When it comes to writing fiction, it’s all about character. Even in genre fiction, where plot may be seen to rule, it’s still all about character. As my editor, Pete Wolverton of Minotaur/ St. Martin’s Press, and the recipient of the prestigious Ellery Queen Award, likes to remind me, “Readers come for the mystery, but they stay for the characters.”
Amen to that. Here’s a round-up of some our best writers, past and present, sharing their tips on creating iconic characters that endear themselves to readers.

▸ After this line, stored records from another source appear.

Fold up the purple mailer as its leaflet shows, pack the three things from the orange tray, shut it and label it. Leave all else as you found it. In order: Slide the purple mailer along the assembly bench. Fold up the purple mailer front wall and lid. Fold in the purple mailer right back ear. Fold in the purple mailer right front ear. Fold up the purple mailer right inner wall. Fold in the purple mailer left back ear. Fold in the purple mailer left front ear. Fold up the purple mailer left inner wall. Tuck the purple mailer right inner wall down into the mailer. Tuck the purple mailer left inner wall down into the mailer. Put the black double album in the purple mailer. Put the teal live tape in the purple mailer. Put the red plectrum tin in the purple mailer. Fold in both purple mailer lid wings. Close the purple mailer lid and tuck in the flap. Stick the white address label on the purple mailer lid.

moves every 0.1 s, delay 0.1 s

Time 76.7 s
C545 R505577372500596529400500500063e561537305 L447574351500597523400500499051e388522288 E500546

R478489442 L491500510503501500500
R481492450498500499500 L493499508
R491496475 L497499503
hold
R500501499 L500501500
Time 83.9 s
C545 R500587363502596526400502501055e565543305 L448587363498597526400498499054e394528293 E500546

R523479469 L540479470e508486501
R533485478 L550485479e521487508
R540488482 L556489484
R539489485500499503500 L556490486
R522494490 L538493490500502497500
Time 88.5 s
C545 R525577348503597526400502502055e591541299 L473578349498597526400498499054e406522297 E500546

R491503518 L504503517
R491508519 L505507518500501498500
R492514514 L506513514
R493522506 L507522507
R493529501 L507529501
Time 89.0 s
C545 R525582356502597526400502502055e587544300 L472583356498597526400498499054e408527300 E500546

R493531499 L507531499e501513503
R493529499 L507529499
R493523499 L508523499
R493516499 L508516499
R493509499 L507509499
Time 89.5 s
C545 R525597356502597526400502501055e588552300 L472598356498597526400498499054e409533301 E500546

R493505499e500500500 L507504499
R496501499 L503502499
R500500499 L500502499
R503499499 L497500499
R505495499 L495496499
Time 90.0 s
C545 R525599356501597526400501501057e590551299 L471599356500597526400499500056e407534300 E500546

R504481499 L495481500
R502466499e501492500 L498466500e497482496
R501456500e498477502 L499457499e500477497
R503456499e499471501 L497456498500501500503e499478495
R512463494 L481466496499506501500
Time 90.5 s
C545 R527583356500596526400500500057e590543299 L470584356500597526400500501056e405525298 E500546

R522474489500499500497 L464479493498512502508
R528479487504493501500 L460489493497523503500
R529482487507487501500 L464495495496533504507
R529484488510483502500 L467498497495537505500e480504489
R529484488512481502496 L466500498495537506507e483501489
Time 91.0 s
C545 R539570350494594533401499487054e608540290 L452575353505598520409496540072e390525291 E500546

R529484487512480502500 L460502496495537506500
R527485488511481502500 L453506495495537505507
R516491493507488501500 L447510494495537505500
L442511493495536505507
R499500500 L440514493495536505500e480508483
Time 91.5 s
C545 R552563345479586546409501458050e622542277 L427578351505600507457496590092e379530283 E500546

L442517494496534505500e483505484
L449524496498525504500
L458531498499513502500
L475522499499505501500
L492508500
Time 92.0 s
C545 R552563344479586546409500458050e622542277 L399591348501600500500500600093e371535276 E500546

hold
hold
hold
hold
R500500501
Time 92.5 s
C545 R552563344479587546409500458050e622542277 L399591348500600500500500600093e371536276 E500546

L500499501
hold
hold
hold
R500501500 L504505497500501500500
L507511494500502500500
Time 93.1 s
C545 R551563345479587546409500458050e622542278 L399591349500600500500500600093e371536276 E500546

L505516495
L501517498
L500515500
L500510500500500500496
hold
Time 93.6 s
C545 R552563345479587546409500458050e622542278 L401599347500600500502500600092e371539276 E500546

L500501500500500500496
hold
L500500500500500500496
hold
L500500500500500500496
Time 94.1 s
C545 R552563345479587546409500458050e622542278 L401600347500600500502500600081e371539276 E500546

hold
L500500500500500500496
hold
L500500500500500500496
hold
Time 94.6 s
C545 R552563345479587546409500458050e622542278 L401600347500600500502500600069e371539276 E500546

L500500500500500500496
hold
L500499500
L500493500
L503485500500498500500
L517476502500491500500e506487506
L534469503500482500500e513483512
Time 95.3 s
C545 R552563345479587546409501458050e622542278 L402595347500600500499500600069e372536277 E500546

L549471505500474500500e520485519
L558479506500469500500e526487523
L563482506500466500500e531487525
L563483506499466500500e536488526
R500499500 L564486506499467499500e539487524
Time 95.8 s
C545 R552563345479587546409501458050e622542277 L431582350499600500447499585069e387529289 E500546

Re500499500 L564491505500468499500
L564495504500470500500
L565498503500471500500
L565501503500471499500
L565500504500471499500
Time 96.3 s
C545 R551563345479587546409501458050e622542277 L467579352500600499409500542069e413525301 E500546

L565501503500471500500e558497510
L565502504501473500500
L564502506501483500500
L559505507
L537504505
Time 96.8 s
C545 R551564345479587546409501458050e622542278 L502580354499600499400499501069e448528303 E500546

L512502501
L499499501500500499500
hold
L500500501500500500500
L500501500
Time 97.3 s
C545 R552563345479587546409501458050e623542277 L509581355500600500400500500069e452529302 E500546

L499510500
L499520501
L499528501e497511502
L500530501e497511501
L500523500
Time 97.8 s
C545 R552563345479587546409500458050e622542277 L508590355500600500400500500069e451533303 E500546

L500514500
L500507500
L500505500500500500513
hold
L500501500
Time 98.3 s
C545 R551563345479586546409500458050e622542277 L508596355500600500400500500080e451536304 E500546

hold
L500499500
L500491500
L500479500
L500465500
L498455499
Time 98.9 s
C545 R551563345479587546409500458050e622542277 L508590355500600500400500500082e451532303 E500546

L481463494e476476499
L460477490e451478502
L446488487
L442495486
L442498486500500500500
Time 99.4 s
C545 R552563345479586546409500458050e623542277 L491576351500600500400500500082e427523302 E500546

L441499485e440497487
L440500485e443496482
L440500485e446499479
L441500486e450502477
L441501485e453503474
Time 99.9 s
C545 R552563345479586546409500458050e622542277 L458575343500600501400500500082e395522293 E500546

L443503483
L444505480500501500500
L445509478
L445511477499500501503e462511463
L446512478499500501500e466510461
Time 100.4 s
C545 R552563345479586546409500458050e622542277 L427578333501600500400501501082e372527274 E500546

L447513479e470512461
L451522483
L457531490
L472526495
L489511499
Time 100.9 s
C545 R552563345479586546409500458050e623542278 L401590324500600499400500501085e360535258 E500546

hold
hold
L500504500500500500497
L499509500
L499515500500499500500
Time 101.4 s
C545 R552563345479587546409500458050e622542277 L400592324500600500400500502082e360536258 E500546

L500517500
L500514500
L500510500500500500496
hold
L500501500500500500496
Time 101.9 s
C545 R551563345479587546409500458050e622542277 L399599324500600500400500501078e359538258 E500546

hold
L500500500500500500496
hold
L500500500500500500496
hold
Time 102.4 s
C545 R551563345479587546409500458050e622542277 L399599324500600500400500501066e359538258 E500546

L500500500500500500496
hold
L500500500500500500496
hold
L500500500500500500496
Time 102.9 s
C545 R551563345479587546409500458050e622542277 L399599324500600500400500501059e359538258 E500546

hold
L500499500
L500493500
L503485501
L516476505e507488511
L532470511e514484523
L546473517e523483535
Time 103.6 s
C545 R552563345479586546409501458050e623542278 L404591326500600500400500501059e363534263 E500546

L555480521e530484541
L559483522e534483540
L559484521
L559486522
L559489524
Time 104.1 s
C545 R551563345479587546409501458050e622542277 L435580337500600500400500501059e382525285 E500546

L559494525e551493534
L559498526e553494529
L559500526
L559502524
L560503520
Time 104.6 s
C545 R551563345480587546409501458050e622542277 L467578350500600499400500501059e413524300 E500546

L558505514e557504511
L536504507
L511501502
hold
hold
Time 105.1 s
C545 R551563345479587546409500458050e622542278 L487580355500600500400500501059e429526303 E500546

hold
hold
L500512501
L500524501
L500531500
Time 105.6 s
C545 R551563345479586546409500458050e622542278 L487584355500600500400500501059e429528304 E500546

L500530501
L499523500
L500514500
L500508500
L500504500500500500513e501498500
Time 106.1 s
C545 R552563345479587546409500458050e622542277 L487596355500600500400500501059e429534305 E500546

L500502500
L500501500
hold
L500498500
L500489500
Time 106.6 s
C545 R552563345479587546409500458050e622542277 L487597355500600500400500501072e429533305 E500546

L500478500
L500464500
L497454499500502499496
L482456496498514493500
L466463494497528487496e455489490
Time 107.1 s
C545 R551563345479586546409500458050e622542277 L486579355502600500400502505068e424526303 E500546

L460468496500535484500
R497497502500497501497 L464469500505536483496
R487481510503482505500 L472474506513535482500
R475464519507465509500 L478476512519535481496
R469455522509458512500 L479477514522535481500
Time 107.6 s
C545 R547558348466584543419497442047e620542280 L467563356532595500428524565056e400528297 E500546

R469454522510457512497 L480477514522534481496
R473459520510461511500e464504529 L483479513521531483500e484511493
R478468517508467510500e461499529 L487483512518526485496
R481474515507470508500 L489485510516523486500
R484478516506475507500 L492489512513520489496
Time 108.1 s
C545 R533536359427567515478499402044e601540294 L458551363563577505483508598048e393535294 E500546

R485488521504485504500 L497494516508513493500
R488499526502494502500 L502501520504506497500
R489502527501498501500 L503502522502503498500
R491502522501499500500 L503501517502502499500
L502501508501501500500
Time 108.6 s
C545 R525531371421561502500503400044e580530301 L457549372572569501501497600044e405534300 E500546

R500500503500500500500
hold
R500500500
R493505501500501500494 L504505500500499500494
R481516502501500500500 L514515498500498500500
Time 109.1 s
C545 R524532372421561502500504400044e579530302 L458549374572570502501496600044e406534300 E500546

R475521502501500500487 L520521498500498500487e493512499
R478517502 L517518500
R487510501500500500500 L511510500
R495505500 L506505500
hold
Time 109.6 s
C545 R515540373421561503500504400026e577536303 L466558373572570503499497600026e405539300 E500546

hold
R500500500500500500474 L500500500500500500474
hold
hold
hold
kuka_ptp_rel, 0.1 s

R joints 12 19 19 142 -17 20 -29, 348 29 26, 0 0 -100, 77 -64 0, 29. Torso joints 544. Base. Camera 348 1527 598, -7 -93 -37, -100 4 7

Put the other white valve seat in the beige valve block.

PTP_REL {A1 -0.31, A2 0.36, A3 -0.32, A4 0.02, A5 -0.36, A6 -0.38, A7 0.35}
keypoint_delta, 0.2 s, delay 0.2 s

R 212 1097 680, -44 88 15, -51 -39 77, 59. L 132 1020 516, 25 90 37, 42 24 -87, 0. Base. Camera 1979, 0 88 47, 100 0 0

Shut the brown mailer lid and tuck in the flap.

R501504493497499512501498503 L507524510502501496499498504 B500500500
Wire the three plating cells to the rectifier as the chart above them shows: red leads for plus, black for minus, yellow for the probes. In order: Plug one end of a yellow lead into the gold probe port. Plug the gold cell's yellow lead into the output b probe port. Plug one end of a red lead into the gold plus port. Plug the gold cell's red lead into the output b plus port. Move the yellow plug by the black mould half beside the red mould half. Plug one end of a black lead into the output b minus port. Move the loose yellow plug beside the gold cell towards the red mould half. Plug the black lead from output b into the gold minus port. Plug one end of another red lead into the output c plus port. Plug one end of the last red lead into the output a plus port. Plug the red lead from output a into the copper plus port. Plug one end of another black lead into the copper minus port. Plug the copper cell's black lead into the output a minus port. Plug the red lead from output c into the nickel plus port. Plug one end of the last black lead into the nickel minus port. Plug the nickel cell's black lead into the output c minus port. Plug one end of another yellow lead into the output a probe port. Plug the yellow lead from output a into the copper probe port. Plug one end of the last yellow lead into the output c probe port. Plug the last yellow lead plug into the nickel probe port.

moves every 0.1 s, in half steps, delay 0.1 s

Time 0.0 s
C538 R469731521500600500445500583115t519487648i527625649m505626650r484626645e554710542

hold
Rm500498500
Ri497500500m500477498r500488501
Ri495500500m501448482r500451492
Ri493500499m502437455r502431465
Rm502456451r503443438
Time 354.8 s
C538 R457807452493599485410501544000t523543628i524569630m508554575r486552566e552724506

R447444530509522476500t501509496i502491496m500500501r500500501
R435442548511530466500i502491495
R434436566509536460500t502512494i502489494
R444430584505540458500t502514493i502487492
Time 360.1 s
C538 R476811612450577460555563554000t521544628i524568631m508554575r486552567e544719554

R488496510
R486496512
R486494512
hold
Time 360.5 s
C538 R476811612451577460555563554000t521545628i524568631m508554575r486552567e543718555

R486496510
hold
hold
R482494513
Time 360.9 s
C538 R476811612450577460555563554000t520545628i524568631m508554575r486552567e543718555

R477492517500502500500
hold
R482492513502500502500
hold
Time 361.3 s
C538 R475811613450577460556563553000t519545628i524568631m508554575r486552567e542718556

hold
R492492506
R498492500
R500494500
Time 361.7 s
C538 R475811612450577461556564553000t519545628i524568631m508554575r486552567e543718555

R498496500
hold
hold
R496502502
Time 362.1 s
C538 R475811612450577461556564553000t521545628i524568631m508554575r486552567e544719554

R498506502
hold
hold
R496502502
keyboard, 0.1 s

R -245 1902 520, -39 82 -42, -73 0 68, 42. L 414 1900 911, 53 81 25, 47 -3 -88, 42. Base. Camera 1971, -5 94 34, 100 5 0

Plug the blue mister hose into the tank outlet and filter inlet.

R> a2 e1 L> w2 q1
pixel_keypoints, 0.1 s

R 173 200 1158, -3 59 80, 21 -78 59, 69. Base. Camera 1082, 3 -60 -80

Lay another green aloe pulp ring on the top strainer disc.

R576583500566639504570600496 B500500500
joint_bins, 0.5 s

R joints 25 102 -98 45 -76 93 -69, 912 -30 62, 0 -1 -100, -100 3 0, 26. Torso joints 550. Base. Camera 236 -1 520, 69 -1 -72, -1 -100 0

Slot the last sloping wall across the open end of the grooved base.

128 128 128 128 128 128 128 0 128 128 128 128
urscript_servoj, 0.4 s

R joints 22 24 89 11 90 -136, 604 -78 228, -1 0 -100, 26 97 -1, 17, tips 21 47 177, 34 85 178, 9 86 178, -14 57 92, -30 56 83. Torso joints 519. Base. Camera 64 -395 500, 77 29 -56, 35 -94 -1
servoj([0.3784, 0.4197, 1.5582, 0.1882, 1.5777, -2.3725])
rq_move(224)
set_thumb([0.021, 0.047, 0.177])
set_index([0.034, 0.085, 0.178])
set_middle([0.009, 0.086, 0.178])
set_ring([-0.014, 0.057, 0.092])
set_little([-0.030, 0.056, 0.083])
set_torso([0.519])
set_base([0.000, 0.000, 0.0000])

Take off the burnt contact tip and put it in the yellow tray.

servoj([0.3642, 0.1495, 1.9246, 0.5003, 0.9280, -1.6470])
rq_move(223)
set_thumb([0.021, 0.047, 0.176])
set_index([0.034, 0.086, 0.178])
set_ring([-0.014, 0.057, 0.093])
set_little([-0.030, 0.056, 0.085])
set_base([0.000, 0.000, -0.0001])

“Be a sadist. No matter how sweet and innocent your leading characters, make awful things happen to them — in order that the reader may see what they are made of.”
― Kurt Vonnegut
“Nice people with common sense do not make interesting characters. They only make good former spouses.”
— Isabel Allende
“The character that lasts is an ordinary guy with some extraordinary qualities.”
― Raymond Chandler
“Fictional characters are made of words, not flesh; they do not have free will, they do not exercise volition. They are easily born, and as easily killed off.”
― John Banville
“Action is character.”
― F. Scott Fitzgerald
“When I write a screenplay, I create an emotional map, where the characters are, where they’re going and where they’ve been.”
― Ava DuVernay
“The characters in my novels are my own unrealized possibilities. That is why I am equally fond of them all and equally horrified by them. Each one has crossed a border that I myself have circumvented.”
― Milan Kundera
“If you’re silent for a long time, people just arrive in your mind.”
― Alice Walker
“I try to create sympathy for my characters, then turn the monsters loose.”
― Stephen King
“Once I learned to value and respect my characters, I could really hear them. I let them start talking.”
― August Wilson
“Respect your characters, even the minor ones. In art, as in life, everyone is the hero of their own particular story; it is worth thinking about what your minor characters’ stories are, even though they may intersect only slightly with your protagonist’s.”
― Sarah Waters
“One of the most-common mistakes that beginning writers make is leaving their characters alone. Writing, you may be alone. Reading, your audience may be alone. But your character should spend very, very little time alone. Because a solitary character starts thinking or worrying or wondering.”
― Chuck Palahniuk
“Don’t write about a character. Become that character, and then write your story.”
― Ethan Canin
“Characters are not created by writers. They pre-exist and have to be found.”
― Elizabeth Bowen
“In displaying the psychology of your characters, minute particulars are essential. God save us from vague generalizations!”
― Anton Chekhov
“For me, writing always starts with character. The big picture ideas stem from them. I dig into what made my character and how that translates into their world. When I am trying to figure out what motivates character, I am digging further down into them. I am trying to get closer and closer to who they are.”
― Celeste Ng
“You are not your characters, but your characters are you.”
― Raymond Carver
“You can never know enough about your characters.”
― W. Somerset Maugham
“I would solve a lot of literary problems just thinking about a character in the subway, where you can’t do anything anyway.”